Oxygen supplies to help Brazil's Amazonas

Brazil's military has been flying in more oxygen and respirators to the Amazonas region.
Brazil's military has been flying in more oxygen and respirators to the Amazonas region.

The Brazilian jungle state of Amazonas has received more emergency supplies of oxygen and respirators, as the military and neighbouring Venezuela scrambled to alleviate an unfolding humanitarian crisis caused by the COVID-19 outbreak.

The Air Force said it had evacuated 12 patients from the state capital Manaus to the northern city of Sao Luis overnight, with hospitals at breaking point with no oxygen supplies and overflowing intensive care wards.

Mass graves were dug in Manaus during the first wave of the pandemic last year. Harrowing scenes are again emerging in the second wave, of doctors and relatives running out of supplies and equipment while trying desperately to keep patients alive.

Brazil's Air Force said on Saturday a second flight had landed in Manaus with eight tanks of liquid oxygen, following an earlier emergency delivery of five tanks, and the Navy said in a statement that it is sending 40 respirators.

Venezuela, meanwhile, said it has sent the first batch of oxygen supplies on the 1,500-km road trip to Amazonas, which should arrive in Manaus on Sunday.

Foreign Minister Jorge Arreaza said the Venezuelan government "will supply oxygen for the duration of the emergency situation in the state of Amazonas".

As well as the snowballing second wave of the virus, Brazil is now also dealing with a new, potentially more contagious coronavirus variant that originated in Amazonas and prompted Britain on Thursday to bar entry to Brazilians.

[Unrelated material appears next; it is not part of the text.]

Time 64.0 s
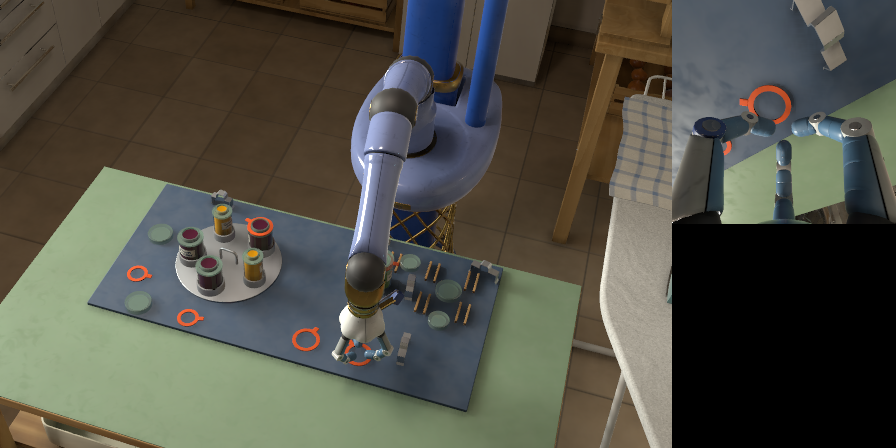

The government of President Jair Bolsonaro, a COVID sceptic, has come under heavy criticism for its handling of the crisis and its failure so far to roll out a vaccination program.

Brazil on Saturday reported over 1,000 virus-related deaths for the fifth day in a row.

Bolsonaro and his government have called for "early treatment" of COVID-19 symptoms as part of a campaign to promote the use of the anti-malarial drug hydroxychloroquine, despite studies discrediting such a treatment.

Meanwhile Brazil's health regulator Anvisa has sent back documents submitted by pharmaceutical company Uniao Quimica seeking approval for emergency use of the Russian Sputnik V coronavirus vaccine because they did not meet the minimum criteria required.

In a statement on the Health Ministry website, Anvisa said the firm's request failed to provide adequate assurances on its Phase III clinical trials and issues related to the manufacture of the vaccine.